Creative Feel: Creative Feel would like to welcome you back to the MTF and congratulate you on your appointment as CEO as of 1 August 2020. Please share your feelings around this important milestone in your career with us.
Tshiamo Mokgadi: Thank you for the warm welcome. It’s great to be back where my career as an aspirant arts administrator started at 22; whilst being amongst ‘former’ colleagues (internal and external) who partnered and supported me as a newbie to Johannesburg is very exciting, it is also a bit scary now. At the same time, I see it as a sort of new beginning. Having worked in different, more challenging, positions than when I left has afforded me the opportunity to grow my skills-base and experience until I found myself in the position of the Foundation’s CEO. So, while I’m still Tshiamo, ‘T’, ‘Amo’, etc. to everyone, the difference is I have that added responsibility that I carry with me.
CF: Your background is rather unusual, with an Honours Degree in Dramatic Arts from the University of the Witwatersrand and a Master’s in Business Administration (MBA) from Henley Business School after having received the Henley Africa Johnny Clegg Scholarship? What made you choose these different paths?
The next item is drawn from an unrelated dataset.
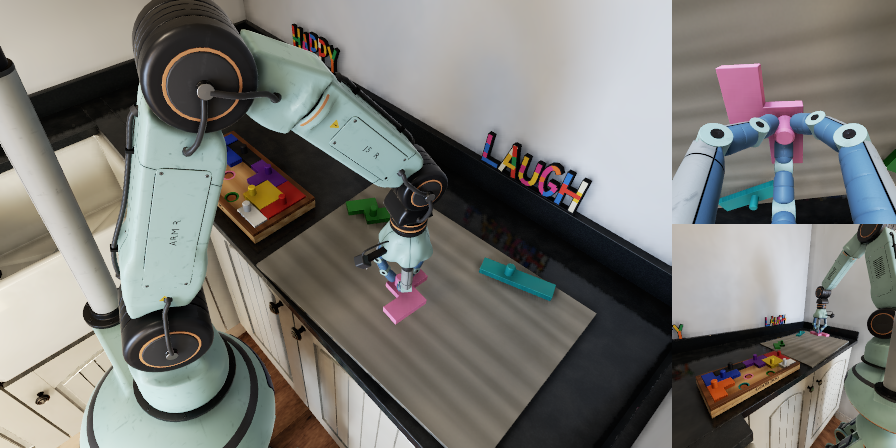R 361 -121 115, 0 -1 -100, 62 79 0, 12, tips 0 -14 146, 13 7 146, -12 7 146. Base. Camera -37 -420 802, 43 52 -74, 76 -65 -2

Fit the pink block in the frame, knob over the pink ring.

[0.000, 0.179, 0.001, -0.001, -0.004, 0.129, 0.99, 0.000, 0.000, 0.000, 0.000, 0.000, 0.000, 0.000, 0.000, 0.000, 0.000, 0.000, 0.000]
TM: Since late high school (around grade 11, yes, I’m a slow starter…) I decided I wanted to work in the arts and entertainment industry. I knew I didn’t want to be public-facing (i.e. actor, presenter, etc.) but I wanted to run the back-end of it. I think I have a knack for organising and planning things. So the undergrad degree at Wits fulfilled my desire to become an administrator and soon enough I became a producer. The producer is quite key in running the business side of a theatre. They take the artistic director’s vision (at a company level) or the director and designers’ visions (at a production level) and negotiate all aspects in an effort to help achieve their wishes, or at least get as close as possible to said wishes. These aspects are all resource-based (e.g. financial, time, personnel, etc.) and in a publicly funded institution such as the MTF, this results in the producer having to negotiate a lot of trade-offs with multiple stakeholders. This is where the MBA came in. I love a good challenge and problem-solving. In addition, there was financial stress brought on by reduced funding (experienced by many in the industry) and my curiosity also started growing into figuring out how an arts institution could work towards self-generated income to improve its chances of survival.